3.  Once again, share your intentions with a few people who you know will encourage you and keep you honest.  Give yourself permission to put a few not-so-positive friends on the back burner until you feel more centered in your new reality.

4.  Plan ahead for the bumps and stresses of life with a healthy Plan B.  Keep a small, healthy snack on hand in the car (apples, almonds and granola bars hold up well for a couple of days); pack an extra change of clothes for the gym in the trunk; fill your water bottle and pack your lunch the night before.  Throw away the Ben & Jerry's right now so it isn't a temptation when you've had a terrible day.  (Right now.  Do it.  Now.)  Keep your healthy triggers in sight at all times.  If you put the elliptical machine in front of the TV, it is less likely to become a clothes rack than in the corner.
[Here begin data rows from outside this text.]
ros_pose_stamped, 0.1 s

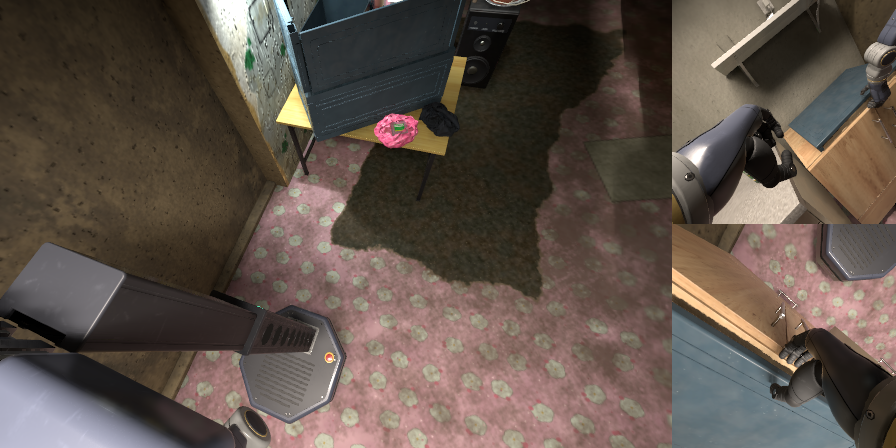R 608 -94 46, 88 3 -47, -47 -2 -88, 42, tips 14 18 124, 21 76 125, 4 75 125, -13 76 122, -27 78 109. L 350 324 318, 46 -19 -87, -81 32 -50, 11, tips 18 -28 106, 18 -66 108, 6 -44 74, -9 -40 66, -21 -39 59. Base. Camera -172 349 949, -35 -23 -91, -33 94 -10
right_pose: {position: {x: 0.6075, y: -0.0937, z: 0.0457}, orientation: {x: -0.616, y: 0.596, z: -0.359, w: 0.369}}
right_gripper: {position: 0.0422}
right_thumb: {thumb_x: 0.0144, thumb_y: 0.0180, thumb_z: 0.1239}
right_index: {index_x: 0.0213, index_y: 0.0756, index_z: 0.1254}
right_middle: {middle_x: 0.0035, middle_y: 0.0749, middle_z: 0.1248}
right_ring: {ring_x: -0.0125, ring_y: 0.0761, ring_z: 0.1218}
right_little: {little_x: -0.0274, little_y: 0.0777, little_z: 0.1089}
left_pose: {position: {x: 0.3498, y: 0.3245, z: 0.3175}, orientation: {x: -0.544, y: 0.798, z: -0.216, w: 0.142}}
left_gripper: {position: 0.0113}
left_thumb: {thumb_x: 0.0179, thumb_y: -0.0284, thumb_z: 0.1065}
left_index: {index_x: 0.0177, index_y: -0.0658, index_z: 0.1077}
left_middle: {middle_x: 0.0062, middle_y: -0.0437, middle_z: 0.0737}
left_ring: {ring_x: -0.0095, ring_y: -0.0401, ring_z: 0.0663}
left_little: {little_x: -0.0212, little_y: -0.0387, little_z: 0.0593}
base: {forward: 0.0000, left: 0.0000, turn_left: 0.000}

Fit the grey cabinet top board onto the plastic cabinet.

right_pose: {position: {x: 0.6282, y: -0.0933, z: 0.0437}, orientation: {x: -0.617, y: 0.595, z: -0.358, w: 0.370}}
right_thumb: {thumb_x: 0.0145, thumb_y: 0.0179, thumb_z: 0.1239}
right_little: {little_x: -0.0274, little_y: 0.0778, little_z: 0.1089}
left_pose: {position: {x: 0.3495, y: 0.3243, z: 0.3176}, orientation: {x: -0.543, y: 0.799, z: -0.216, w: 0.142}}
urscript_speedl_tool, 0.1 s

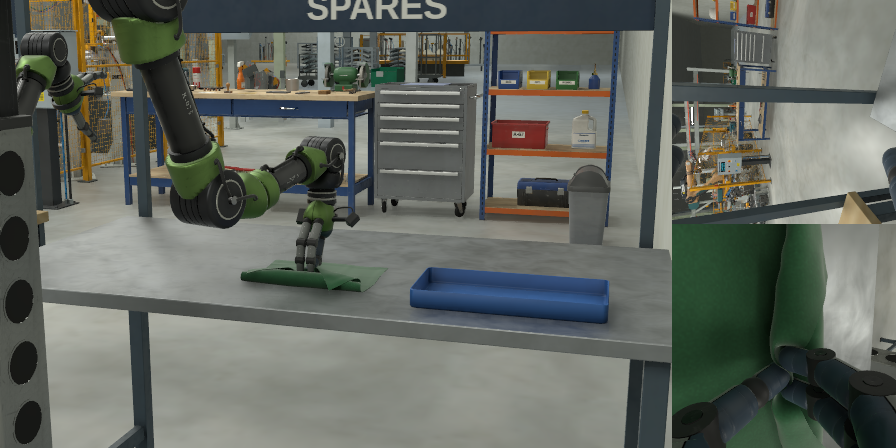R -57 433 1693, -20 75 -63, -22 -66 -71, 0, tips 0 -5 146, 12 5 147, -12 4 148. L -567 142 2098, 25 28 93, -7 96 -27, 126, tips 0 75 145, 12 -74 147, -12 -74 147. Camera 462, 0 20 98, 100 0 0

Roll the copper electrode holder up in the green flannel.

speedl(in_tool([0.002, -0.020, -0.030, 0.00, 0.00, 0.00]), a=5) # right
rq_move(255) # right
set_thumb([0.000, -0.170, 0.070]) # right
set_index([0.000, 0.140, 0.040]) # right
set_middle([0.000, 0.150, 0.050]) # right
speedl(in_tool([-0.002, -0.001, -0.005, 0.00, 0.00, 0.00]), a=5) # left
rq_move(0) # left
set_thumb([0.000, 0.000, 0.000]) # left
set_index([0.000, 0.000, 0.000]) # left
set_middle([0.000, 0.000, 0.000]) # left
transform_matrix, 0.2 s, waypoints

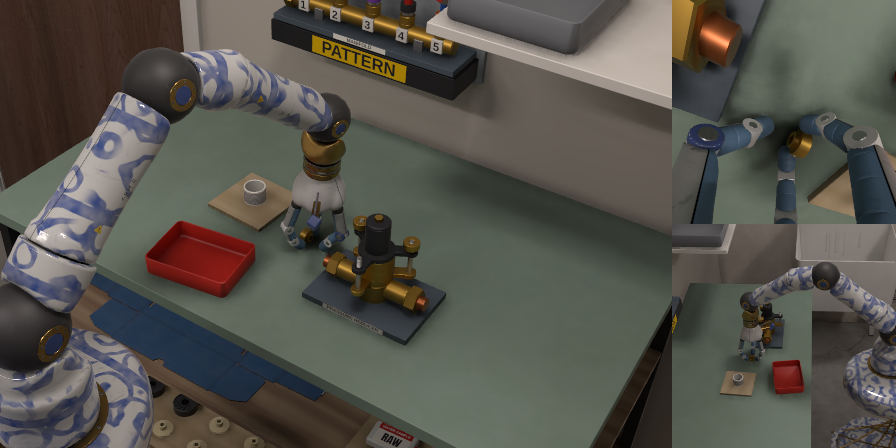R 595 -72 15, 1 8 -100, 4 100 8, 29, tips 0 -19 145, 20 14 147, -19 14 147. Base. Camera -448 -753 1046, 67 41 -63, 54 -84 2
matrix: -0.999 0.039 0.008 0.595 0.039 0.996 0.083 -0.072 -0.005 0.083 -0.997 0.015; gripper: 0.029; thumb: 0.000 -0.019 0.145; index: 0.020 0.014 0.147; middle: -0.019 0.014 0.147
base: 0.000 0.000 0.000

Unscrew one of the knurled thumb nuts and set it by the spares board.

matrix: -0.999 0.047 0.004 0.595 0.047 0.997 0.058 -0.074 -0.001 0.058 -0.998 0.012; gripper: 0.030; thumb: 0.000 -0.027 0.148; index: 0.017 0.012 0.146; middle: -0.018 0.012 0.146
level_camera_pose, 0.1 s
5.  Enjoy your success.  Do not punish yourself for mistakes or slip-ups.  Success is based on constructive action over time, not perfection every time.  Instead of beating yourself up for a bad day, hit the gym and use the time to think about what caused the issue (like not throwing that Ben & Jerry's away like you should have), create a plan for the next step and move forward.  Break your bad mood by contacting one of your positive people or supporting one of your new buddies.